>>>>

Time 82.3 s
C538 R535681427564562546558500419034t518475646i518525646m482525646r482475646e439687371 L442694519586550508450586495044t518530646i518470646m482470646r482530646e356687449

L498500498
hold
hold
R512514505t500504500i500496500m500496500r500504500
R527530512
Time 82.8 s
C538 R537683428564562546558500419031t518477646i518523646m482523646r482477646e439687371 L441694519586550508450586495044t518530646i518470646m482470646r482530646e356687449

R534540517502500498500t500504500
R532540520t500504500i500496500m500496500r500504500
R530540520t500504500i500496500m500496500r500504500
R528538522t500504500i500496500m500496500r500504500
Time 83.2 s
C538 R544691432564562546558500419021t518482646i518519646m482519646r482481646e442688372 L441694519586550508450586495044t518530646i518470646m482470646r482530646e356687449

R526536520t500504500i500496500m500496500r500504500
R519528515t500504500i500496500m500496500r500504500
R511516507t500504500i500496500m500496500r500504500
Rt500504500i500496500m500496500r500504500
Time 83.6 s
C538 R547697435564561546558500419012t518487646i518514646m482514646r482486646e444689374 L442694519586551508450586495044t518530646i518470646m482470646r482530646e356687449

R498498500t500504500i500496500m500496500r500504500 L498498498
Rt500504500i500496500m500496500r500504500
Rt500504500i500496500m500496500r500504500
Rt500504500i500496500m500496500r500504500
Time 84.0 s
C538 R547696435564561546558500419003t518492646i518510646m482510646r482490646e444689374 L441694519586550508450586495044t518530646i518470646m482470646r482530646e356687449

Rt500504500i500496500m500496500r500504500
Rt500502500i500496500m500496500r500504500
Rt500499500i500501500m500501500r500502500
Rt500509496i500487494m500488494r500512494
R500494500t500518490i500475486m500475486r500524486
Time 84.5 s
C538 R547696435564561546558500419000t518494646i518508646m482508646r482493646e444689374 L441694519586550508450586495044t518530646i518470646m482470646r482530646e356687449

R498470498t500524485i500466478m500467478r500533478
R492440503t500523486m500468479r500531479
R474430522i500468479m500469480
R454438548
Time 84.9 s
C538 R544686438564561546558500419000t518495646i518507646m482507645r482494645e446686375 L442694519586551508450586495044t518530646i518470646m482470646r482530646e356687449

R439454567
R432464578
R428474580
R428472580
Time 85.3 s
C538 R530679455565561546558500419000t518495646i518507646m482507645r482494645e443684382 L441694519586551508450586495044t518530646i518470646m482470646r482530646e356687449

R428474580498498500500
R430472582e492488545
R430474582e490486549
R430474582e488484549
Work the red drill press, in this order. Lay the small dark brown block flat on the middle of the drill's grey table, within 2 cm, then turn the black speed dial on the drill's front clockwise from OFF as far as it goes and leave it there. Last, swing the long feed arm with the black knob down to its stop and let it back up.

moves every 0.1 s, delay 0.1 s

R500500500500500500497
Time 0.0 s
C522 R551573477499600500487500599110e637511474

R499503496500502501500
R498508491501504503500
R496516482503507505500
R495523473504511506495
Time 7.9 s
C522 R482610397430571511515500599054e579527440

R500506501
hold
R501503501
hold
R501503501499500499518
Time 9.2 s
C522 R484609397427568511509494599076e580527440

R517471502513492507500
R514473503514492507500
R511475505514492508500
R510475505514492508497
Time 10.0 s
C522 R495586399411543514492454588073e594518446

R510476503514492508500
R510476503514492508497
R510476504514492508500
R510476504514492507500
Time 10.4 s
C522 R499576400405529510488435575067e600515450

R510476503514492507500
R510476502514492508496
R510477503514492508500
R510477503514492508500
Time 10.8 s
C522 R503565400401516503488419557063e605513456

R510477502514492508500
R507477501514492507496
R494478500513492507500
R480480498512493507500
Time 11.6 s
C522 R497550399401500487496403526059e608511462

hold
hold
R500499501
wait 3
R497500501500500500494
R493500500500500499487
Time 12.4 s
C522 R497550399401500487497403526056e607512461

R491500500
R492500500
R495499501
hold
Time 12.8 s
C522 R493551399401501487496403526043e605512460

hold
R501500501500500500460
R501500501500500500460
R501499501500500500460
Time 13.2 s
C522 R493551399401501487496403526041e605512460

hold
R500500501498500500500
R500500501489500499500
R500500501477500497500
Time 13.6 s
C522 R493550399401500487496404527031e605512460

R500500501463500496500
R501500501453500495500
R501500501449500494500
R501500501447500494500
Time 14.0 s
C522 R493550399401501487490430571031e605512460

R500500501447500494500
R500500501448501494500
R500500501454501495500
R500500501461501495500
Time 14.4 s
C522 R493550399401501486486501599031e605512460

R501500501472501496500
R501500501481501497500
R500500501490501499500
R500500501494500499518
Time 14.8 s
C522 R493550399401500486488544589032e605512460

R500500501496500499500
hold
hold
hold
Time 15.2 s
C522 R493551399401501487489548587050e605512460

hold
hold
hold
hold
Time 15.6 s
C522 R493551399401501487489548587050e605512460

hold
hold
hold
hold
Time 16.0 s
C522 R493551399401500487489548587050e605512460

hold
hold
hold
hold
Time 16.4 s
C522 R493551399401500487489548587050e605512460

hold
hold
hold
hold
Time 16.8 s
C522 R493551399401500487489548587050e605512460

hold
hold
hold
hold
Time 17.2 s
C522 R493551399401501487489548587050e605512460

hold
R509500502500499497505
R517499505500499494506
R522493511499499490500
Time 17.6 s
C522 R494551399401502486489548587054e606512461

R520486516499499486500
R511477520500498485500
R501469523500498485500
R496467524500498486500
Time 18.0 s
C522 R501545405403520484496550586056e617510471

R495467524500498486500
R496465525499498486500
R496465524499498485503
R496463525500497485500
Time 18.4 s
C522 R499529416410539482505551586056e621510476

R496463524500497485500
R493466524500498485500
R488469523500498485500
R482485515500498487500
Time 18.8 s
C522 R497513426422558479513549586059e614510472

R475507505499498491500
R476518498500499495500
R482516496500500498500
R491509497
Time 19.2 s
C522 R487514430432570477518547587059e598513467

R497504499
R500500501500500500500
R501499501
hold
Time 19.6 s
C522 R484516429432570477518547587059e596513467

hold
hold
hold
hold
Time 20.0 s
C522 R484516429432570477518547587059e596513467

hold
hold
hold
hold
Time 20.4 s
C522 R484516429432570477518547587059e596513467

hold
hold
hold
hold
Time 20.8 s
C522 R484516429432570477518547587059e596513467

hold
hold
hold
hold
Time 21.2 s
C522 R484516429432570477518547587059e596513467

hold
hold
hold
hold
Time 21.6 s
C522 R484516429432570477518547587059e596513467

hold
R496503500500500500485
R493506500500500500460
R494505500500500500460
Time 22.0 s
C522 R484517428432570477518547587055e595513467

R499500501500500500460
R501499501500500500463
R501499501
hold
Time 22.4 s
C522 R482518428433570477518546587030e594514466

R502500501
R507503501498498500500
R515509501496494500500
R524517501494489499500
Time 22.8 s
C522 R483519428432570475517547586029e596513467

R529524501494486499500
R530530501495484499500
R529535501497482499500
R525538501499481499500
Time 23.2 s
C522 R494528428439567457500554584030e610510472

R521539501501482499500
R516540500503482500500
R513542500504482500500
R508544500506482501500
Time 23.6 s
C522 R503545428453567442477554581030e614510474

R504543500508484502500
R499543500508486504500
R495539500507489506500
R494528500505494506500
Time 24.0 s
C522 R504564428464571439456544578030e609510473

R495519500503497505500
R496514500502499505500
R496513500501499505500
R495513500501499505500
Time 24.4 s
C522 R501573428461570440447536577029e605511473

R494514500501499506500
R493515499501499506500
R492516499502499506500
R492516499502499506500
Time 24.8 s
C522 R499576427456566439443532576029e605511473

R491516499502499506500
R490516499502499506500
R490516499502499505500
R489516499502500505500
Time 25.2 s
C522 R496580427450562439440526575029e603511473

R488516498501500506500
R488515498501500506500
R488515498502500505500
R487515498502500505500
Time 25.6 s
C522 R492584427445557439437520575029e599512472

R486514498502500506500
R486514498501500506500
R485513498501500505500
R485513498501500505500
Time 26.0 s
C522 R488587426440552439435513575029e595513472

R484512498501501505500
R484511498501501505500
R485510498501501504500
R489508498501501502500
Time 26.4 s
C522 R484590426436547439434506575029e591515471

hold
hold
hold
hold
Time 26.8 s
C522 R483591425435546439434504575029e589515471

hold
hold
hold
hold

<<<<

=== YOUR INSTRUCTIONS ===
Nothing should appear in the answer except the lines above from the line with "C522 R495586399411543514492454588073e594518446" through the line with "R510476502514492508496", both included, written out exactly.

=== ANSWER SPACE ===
C522 R495586399411543514492454588073e594518446

R510476503514492508500
R510476503514492508497
R510476504514492508500
R510476504514492507500
Time 10.4 s
C522 R499576400405529510488435575067e600515450

R510476503514492507500
R510476502514492508496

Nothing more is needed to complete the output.